KEBIASAAN merokok adalah penyebab tunggal dari kematian dini dan ketimpangan kesehatan di masyarakat. Ironisnya, penyakit akibat kebiasan buruk ini sebenarnya bisa dicegah dengan gaya hidup sehat.
Sementara itu, sekira 2.300 orang meninggal dunia dini setiap tahun akibat penyakit yang berhubungan dengan kebiasaan merokok. Misalnya, beberapa penyakit akibat dari kebiasaan merokok adalah penyakit jantung koroner, stroke, dan kanker.
Berdasarkan fakta tersebut, seluruh ahli di Britania Raya dan Republik Irlandia akan berkumpul di
the Inaugural Tobacco Control Conference yang diselenggarakan
the Public Health Agency (PHA). Konferensi ini dimaksudkan untuk meninjau perkembangan terakhir dan mendiskusikan tantangan utama dan pendekatan dalam mengurangi kebiasaan merokok.
Direktur Kesehatan Masyarakat di PHA, Dr. Carolyn Harper mengatakan bahwa mereka ingin berbagi ide tentang bagaimana cara terbaik untuk mengatasi kebiasaan merokok.

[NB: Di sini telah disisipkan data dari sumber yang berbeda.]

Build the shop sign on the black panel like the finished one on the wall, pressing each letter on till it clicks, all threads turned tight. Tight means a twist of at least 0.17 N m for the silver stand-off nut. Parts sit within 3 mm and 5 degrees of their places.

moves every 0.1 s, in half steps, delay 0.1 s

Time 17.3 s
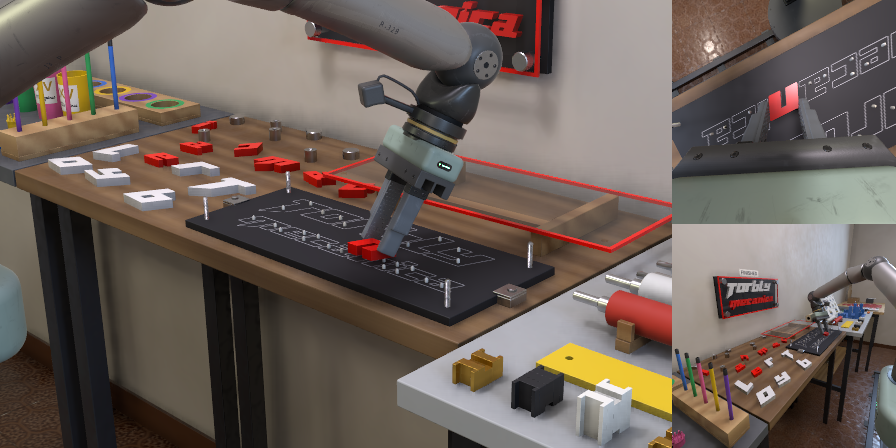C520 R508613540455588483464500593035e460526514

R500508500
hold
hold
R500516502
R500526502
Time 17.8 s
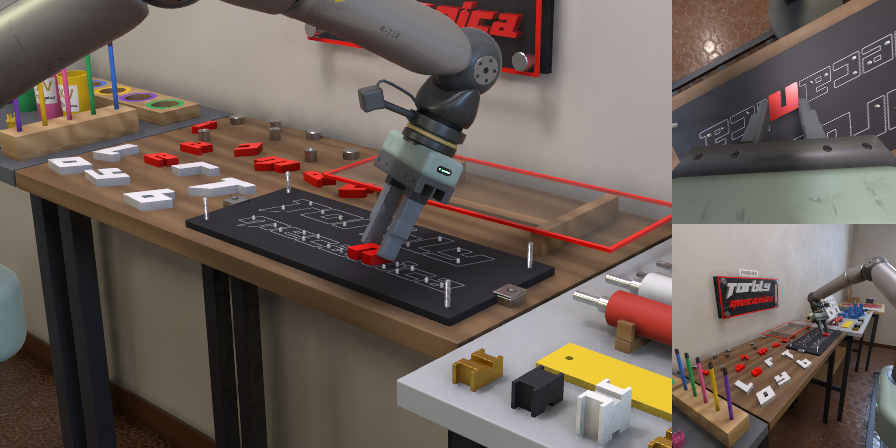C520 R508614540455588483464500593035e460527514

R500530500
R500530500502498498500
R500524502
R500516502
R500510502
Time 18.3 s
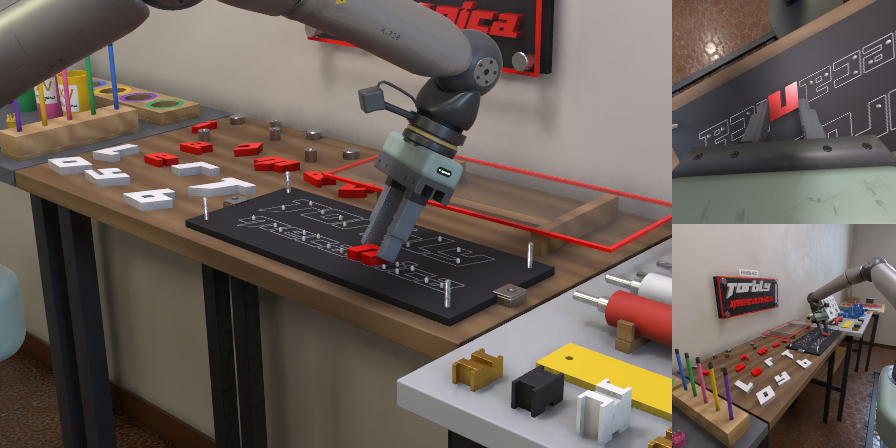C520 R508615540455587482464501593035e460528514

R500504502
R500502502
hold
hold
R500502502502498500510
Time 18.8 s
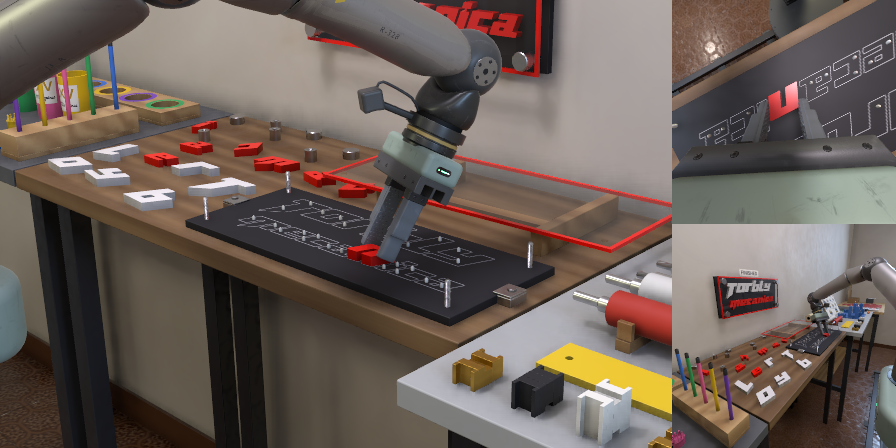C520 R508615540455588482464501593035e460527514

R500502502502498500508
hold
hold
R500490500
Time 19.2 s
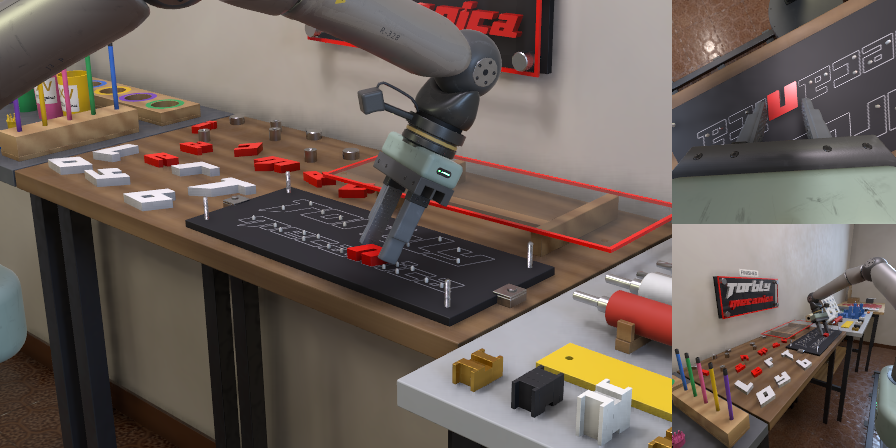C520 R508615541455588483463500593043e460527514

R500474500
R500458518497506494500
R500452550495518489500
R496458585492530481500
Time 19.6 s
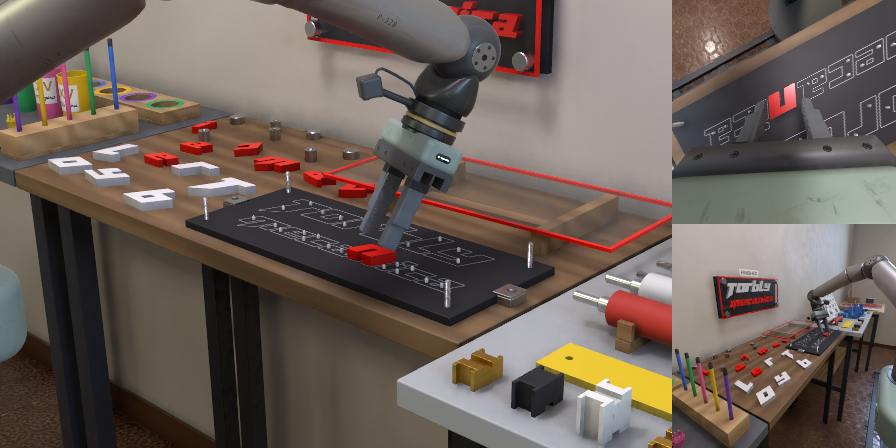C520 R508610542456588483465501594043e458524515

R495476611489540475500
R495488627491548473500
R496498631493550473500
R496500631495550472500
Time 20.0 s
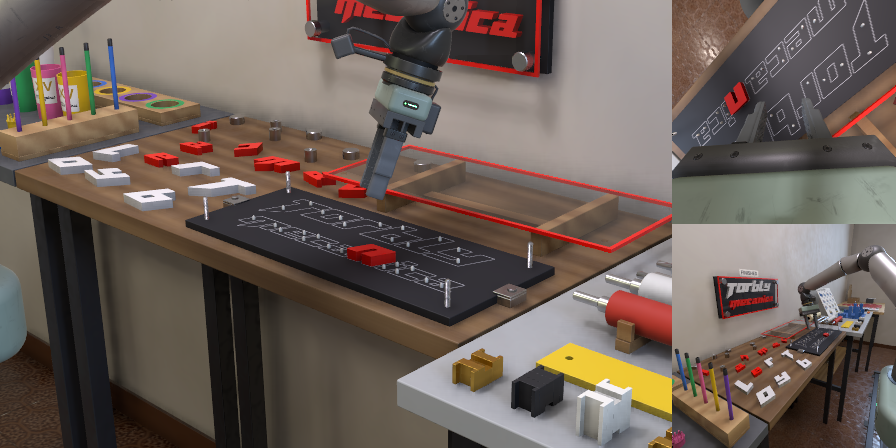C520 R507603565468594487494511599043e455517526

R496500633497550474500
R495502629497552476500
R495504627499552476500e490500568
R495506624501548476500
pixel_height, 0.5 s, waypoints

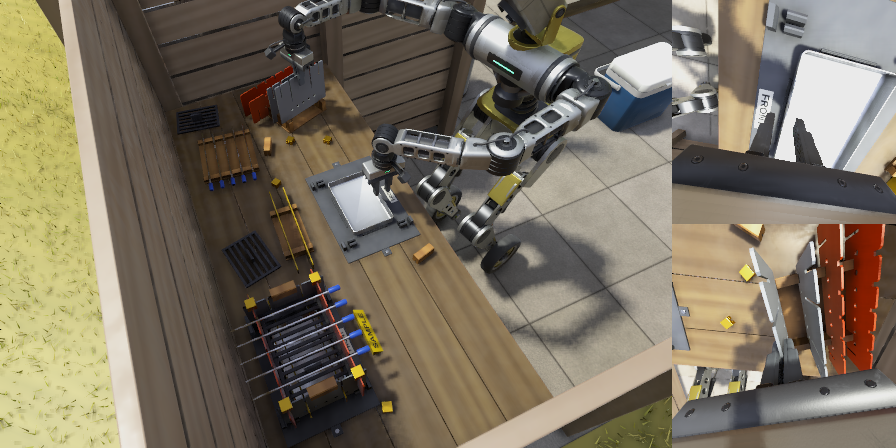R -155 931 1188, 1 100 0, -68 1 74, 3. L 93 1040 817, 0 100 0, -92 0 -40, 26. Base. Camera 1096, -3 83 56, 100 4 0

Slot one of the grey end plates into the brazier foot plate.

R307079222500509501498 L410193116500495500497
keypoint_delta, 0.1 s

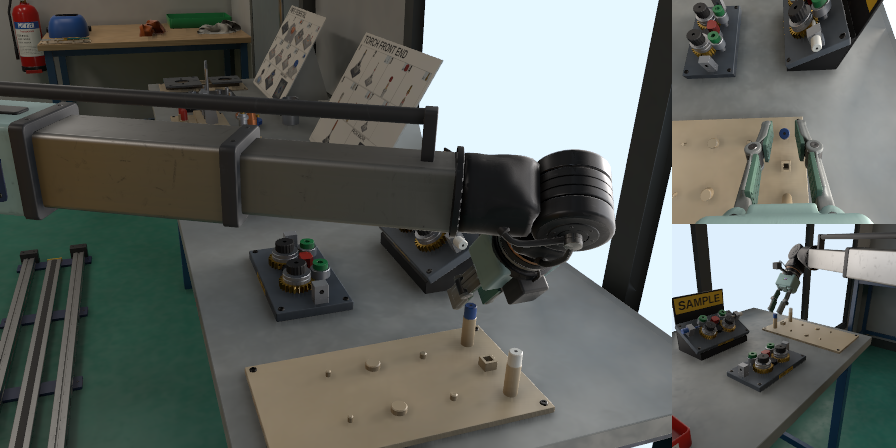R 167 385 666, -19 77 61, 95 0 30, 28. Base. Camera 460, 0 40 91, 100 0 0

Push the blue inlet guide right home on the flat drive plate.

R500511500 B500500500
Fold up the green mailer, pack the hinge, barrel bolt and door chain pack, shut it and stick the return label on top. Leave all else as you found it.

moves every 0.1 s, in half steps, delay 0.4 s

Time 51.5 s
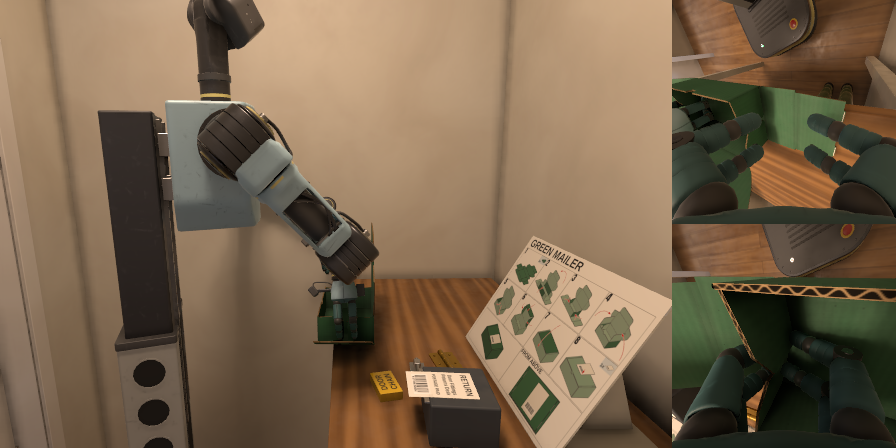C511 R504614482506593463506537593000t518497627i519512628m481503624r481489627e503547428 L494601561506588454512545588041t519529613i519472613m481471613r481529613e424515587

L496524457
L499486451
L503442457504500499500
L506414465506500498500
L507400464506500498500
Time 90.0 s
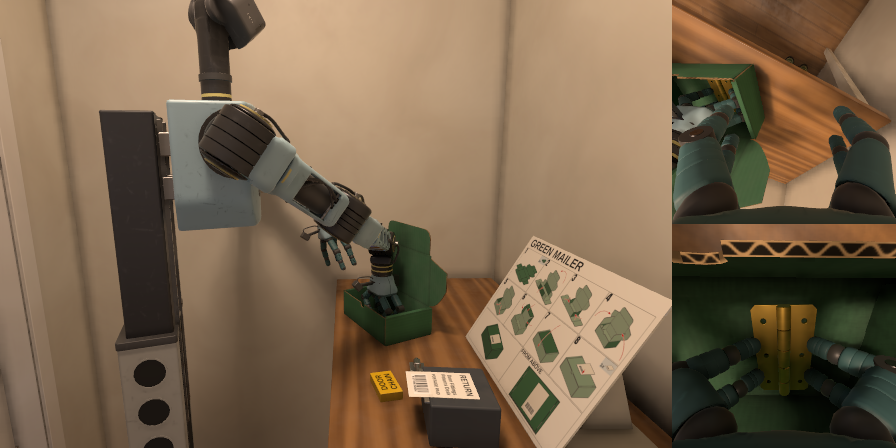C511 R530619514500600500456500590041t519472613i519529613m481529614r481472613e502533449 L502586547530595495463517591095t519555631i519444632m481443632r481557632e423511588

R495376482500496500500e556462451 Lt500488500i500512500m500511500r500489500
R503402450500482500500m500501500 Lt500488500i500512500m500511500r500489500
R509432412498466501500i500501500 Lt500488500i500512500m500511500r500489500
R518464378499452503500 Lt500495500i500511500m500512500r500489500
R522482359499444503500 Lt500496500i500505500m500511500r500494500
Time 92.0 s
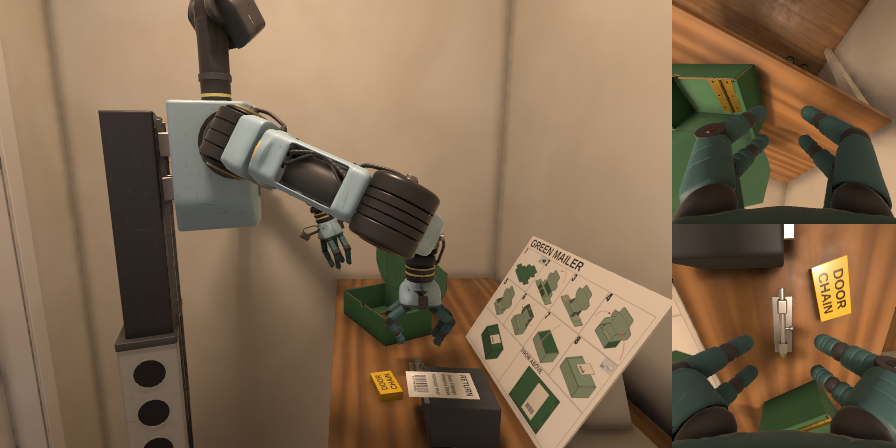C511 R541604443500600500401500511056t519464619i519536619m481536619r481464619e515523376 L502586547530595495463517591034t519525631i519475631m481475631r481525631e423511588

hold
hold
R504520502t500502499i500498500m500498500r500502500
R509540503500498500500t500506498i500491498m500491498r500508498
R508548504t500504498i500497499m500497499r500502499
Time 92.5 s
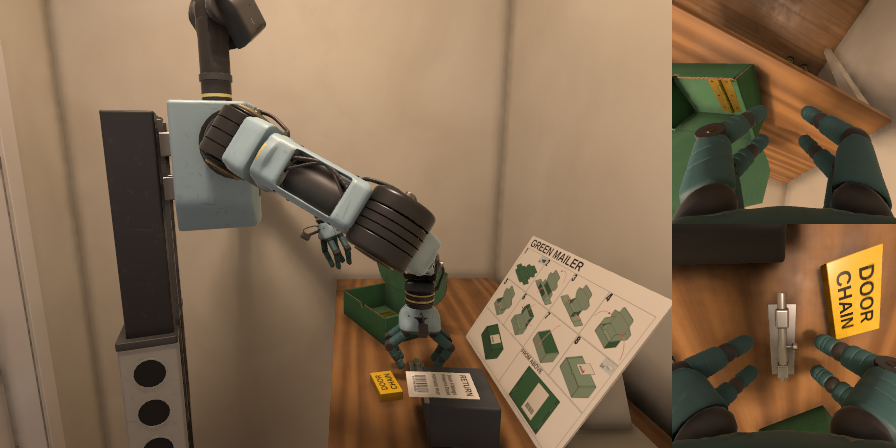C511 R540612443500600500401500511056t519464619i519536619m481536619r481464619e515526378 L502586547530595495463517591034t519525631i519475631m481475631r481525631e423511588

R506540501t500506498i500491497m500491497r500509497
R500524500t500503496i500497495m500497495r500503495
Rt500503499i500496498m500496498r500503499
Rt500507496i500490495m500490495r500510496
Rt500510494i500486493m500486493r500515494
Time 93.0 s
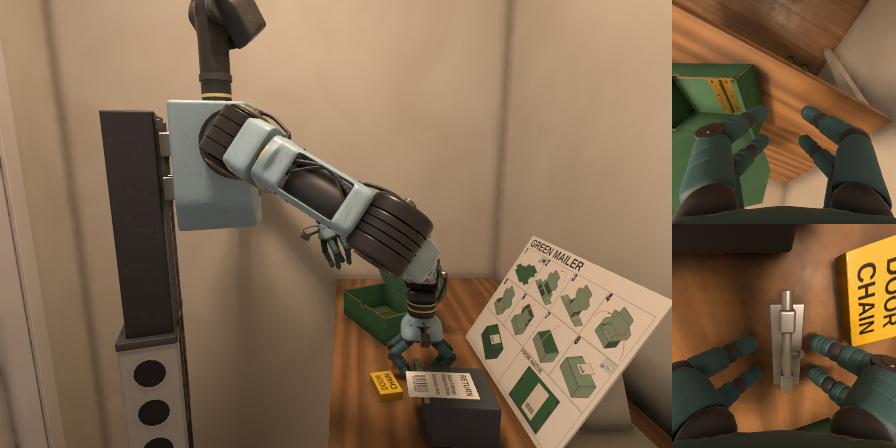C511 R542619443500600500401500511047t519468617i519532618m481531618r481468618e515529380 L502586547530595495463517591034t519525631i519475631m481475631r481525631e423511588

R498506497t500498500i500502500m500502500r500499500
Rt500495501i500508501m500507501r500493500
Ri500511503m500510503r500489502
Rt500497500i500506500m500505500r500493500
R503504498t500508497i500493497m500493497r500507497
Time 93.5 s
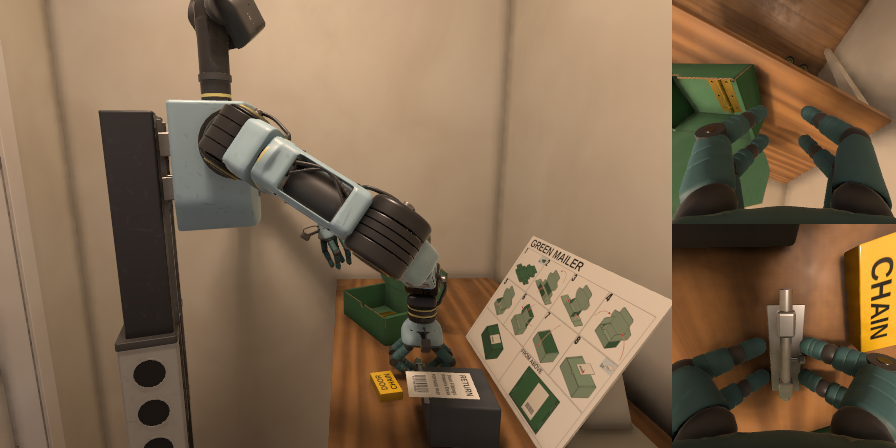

Hal ini termasuk membantu orang untuk berhenti merokok dan mengurangi risiko orang lain terhadap dampak kebiasaan merokok.
"Ini memberikan kesempatan untuk berbagi informasi dalam melindungi generasi sekarang dan mendatang dari kesehatan yang buruk, konsekuensi sosial, lingkungan dan ekonomi dari konsumsi tembakau, serta paparan asap tembakau," ujarnya, dikutip
Hscni.
Selanjutnya, dia mengatakan bahwa PHA memiliki tanggung jawab untuk melaksanakan strategi perawatan pasien diabetes. Selain itu, salah satu tujuan konferensi itu untuk menyatukan mereka yang bekerja sama dalam pengendalian temabakau dan mengindentifikasi kesenjangan dalam pengetahuan saat ini sehubungan pengendalian tembakau.
"Mengurangi prevalensi kebiasaan merokok adalah salah satu tantangan terbesar dalam kesehatan masyarakat. Hal ini karena satu dari setiap dua perokok akan mati muda karena kebiasaan merokok mereka," jelasnya.